Было бы неплохо услышать грозу.

Она наклоняет Лизу к земле, держа её за талию так крепко, такую хрупкую, заверяя, что она не упадёт. Не из её рук. А Лиза это прекрасно знает.

Ответа на это ей не приходит. Лиза продолжает напевать.

А потом Джинн притягивает её ближе, и Лиза запинается — она тут же её подхватывает, ни секунды на размышления. И Лиза больше не улыбается, смотрит на неё так уставше, так вымученно, так влюблённо, что…

И целует.

Сколько бы поцелуев они не разделили — Джинн всегда чувствует их каждым потерянным вдохом. Выдыхает через нос, прикрывает глаза. Целует Лизу в ответ так, как целовала бы её у алтаря — трепетно касается щеки.

На щеках у неё мокро, но… это не её слёзы. Пока ещё не её.

Мягко отстраняя Лизу от себя, Джинн всё ещё остаётся от неё на расстоянии пары вдохов. Она берёт мягкое, красивое лицо в свои руки, смахивает слёзы большими пальцами, но это лишь заставляет Лизу горько засмеяться.
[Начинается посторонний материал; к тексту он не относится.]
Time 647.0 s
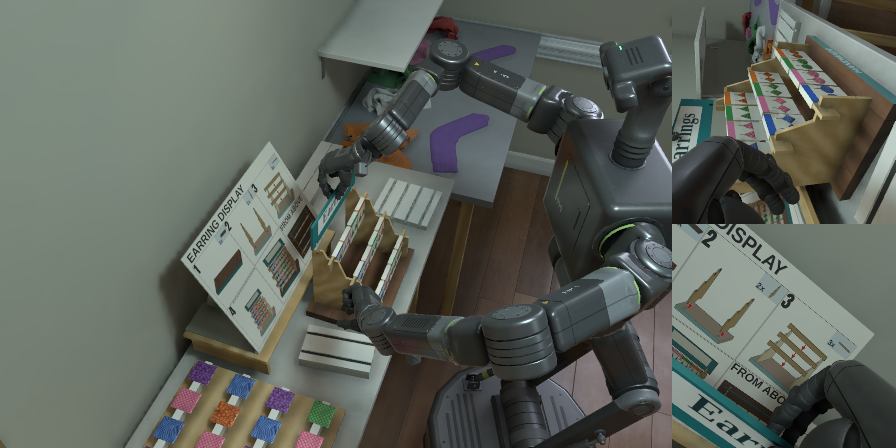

— Я надеюсь… надеюсь, мы ещё сможем вот так потанцевать.

— Сколько захочешь, Лиза, столько и будем танцевать.

— Пообещай мне, — отчаянно шипит она. Ещё немного, и её голос задрожит, как небеса в страшную грозу, — Поклянись, что ты будешь жить и защищаться, Джинн, я требую чтобы ты поклялась!

 — Я, Джинн Гуннхильдр, наследница клана Гуннхильдр и Действующий Грандмастер. Рыцарь Одуванчик и Рыцарь Львиный Клык. Да будет ветер мне свидетелем: я даю клятву, что не смотря ни на что, я продолжу сражаться не до последней капли крови, но до тех пор, пока не увижу тебя вновь. Я даю клятву жить.

Пару лет назад эти слова не посмели бы даже зародиться в её голове, не говоря уже о том, чтобы покинуть её собственных губ. Сейчас она говорит их твердо, с уверенностью и решимостью, с какой переворачивают небеса, и этого достаточно, чтобы отчаяние на таком прекрасном-прекрасном любимом лице смягчилось, обратившись чем-то далёким и… спокойным. Главное, что она спокойна. Это значит, что Лиза верит ей.

— Тогда я верю, — Лиза смеётся, не перестаёт плакать, но смеётся, улыбается, и её так хочется прижать поближе к груди и не отпускать, — И не вздумай его нарушить, Джинн. Иначе угрожать тебе будет сама Ведьма Пурпурных Роз, ясно?

— Ясно как день, — и оставляет мягкий поцелуй на мокрой щеке, прямо под глазом. Там у неё собрались родинки.

***

Джинн просыпается ещё до того, как первые лучи солнца касаются окон штаба. Недолгий сон, но она привыкла — такова её работа теперь. Может, стоило больше ценить время в мягкой кровати, когда такая возможность ещё была… когда всё закончится, когда город снова начнёт жить, она возьмёт долгий-долгий отпуск.

…кровать, почему-то, ощущается ужасно холодной и одинокой.

Оборачиваясь, Джинн надеется увидеть чужую спину, кучу родинок разбросанных по плечам и лопаткам маленькими звёздочками, из которых можно было бы начертать созвездия.

Вместо звёзд она видит лишь смятые простыни и подушки. Пусто.

Когда надежда и реальность скрещивают мечи, всегда понятно, кто выйдет победителем, а кто — погибнет, сколько бы веры не теплилось в душе.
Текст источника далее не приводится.